O zaman Ebuzer’in sözlerinden yola çıkıp kendi gerçeğimize bakalım. Evimizde yiyecek ekmeğimizin olmaması bir yana, varlığımızın ispatı olan kimliğimizden bile yoksun değil miyiz? Kimliğimizi, varlığımızı, özgürlüğümüzü, yurdumuzu, tüm maddi ve manevi değerlerimizi bizden çalan bir nemrut bozuntusu karşısındaki sessizliğimizi görseydi, acaba Ebuzer bize söylerdi? Hele Önderliğimizin esareti karşısındaki kayıtsızlığımıza tanık olsaydı, bizi hangi ağır sözlerle yargılardı? Beyni koparılmış bir toplumun gövdesini yaşatmaya çalışmasına bakıp, aklımıza şaştığını söylemek bir yana, hepimizi lanetlemez miydi? Tefekkür dediğim şey işte bunun için gereklidir.

Kendi kutsalları çamurlar içine atılıp kirletilmiş toplumların dünyasında yaşıyoruz. Kutsal olanla yeniden buluşmanın yolu da yine kutsallığın diline ve ruhuna sarılmaktan geçiyor. Örneğimiz bu kez Hz. Musa olacaktır. Musa, firavunun zulmünden kurtarmak istediği kavmini gizlice Mısır’dan çıkarır. Durumu öğrenen firavun, ordusuyla Musa ve kavminin peşine düşer. Ordunun yaklaştığını gören İbraniler can derdine düşerler. “Mısır’da gömülecek mezar yerimiz olmadığı için mi bizi çölün ortasında öldürtmeye getirdin?” derler. Uzun yıllar köle bir toplum olarak yaşamaları, kendilerindeki özgür yaşam arzusunu adeta öldürmüştür. ‘Lanetli kavim’ gerçekliği denilen gerçeklik budur.

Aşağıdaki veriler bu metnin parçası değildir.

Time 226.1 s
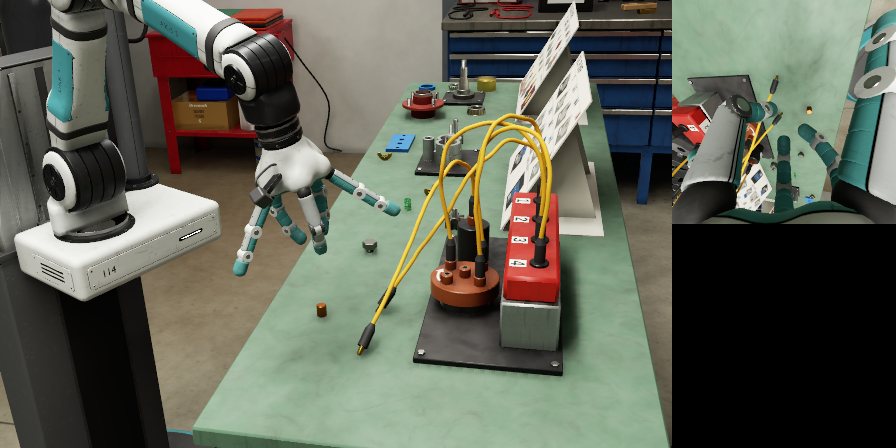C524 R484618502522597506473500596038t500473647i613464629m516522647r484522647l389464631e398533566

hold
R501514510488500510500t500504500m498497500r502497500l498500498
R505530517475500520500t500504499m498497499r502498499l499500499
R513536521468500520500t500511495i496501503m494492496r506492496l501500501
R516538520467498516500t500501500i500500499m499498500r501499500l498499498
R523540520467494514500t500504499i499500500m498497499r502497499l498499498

Kim olursa olsun, inancı ne olursa olsun, Kürt olsun ya da olmasın, vicdan sahibi her insan, burada dile getirilen gerçekler karşısında, Önder Apo üzerinde uygulanan insanlık dışı tecride karşı ne yaptığı ya da yapması gerektiği üzerinde düşünerek eyleme geçmelidir. Tüm nemrutlar ve firavunlar gibi çağdaş nemrut Erdoğan da korku silahına başvuruyor, bizleri korkuyla yönetmeye çalışıyor. Peki, bu nemrut bozuntusunun korkusu yüzünden Önder Apo’ya sahip çıkmayacak mıyız? Ona sahip çıkmanın demokratik bir Türkiye ve özgür bir Kürdistan’a sahip çıkmak olduğunu bilmezlikten mi geleceğiz? “Özgür Kürdistan’dan bana ne! Gömülecek bir mezar yerim olsun yeter” deyip suskunluğa mı gömüleceğiz? Bunun adı ‘lanetli kavim’ oyununa devam etmek olmaz mı? Bu oyunu sürdürürsek, İbrahimi kutsallıkla herhangi bir bağımız ve bağlılığımız kalır mı?

Che’nin dediği gibi, bulunduğu her yerde haksızlığa karşı isyan etmek insan olmanın en yüce meziyetidir. Siz de buna inanıyorsanız isyanınız kutlu olsun!